Оказалось, инвалид на исповеди придумал историю, будто он отставной офицер и от басурман пострадал на турецкой границе, на самом же деле никакой он не офицер, а вор со стажем, и подвига никакого не было, совсем наоборот — настоящее кощунство:
— Срок очередной тянул я не первый год — там, в тюрьме, батюшка, такая тоска, что меня с тоски бес и попутал. К нам тогда монахи пришли из местного монастыря, принесли Евангелия, образки святые. Призывали начать новую жизнь, исправиться: «Трезвитесь. говорят, братья, не пейте, табак не курите!» Тут-то меня, непутевого, вдруг охватила злоба на весь мир, фарисейство вокруг, думаю — дурья моя башка! Миссионеры ушли, оставили подарки, а меня блатные уважали, я и предложил: давайте, братва, пустим эти Евангелия на самокрутки, дескать, пускай монахи на макароны не задаются — они обет давали, а нам курево — первая радость, вот всем польза-то и будет от их Божественного Писания! Вы простите, отче, за подробности — покаяться хочу, все как было рассказать. Ну, разобрали книги по страничке, спорить со мной и не думали, кто-то даже карты из обложек навырезал… После того стала у меня правая рука сохнуть, и, как ни лечили, пришлось ампутировать. Врачи сказали, гангрена, но у меня уже тогда мелькнула догадка — это неспроста, расплата это за святотатство, как зачинщику. Потом освободился, угрызения совести по-нашему, по-русски заглушал зельем, с годами смирился с подлостью своей. А недавно деньги в очередной раз в семье вышли, ну я решил: зачем воровать, рисковать лишний раз? Пришел в храм, расписал батюшке, какой я несчастный, мученик за Христа, он поверил, святая душа, сжалился и четвертную мне, подлецу, дал (я даже сделал вид, что оскорбился, а на самом деле просто цену себе набивал). И теперь сюда, наверное, не пришел бы уже, если бы во второй раз Господь не покарал — еще страшнее первого! Лучше бы сердце мне вырвали, жизнь забрали… — Инвалида душили слезы, но он, превозмогая спазм в горле, продолжал рассказывать. — Сын у меня… сын родился без правой ручки, понимаете? Вот ведь горе-то какое, батюшка! Я сам с той поры никудышный кормилец, теперь и дитя мое единокровное — калека. Чего ж дальше ждать, отец честной? Какой еще кары? Каюсь, отче, в кощунстве своем, во лжи и лукавстве, в грешной жизни каюсь, — завяжу, брошу воровать! Пусть меня казнит Господь — недостоин я прощения, только сыночка бы пощадил, не наказывал больше за отцовскую дерзость — ему ж и так суждено до гроба левшой хлеб свой добывать!

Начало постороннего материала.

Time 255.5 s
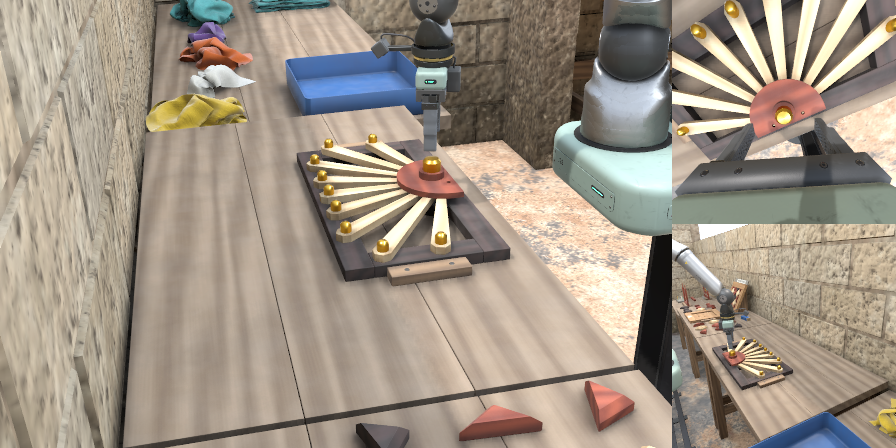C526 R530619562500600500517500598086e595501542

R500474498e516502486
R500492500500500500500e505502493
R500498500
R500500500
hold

Такого горького рассказа батюшка не ожидал: «Устранился от трудной исповеди. Крест пастырский облегчить восхотел, за то и урок мне — только Господу Вседержителю ведомо, где тяжелее, где легче и куда служителя Своего поставить. Утешай теперь калеку, делай, что долг велит, отец Феогност!»

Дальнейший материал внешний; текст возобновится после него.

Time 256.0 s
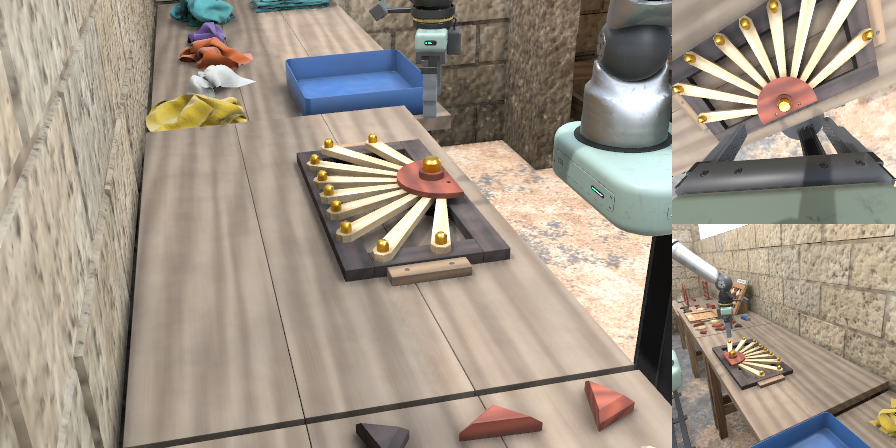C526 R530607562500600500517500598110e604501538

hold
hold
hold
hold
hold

— Веруй и надейся, сын мой: многое простится тебе за то уже, что пришел и сознался в большой лжи, — он старался найти самые нужные слова. — Вижу, что понял, какая страшная плата бывает за всякое святотатство. Тяжко тебе сейчас, горько, а ты посмотри на тех увечных воинов, кто истинно пострадал за Веру Православную, — сколько таких достойно, со смирением сносят увечье свое. Только не возропщи на Господа, крепись духом — Он тебя покарал, Он же смилостивится и наградит — все в Его воле! И когда молишься за семью, за младенца болящего, знай, что я. грешный пастырь Феогност, с тобой вместе молитвы возношу. И святые на небесах предстоят перед Господом с просьбой о них. Да не будет больше несчастий и бед с родными твоими, да почиет на них благодать Божия. Как сына-то назвал?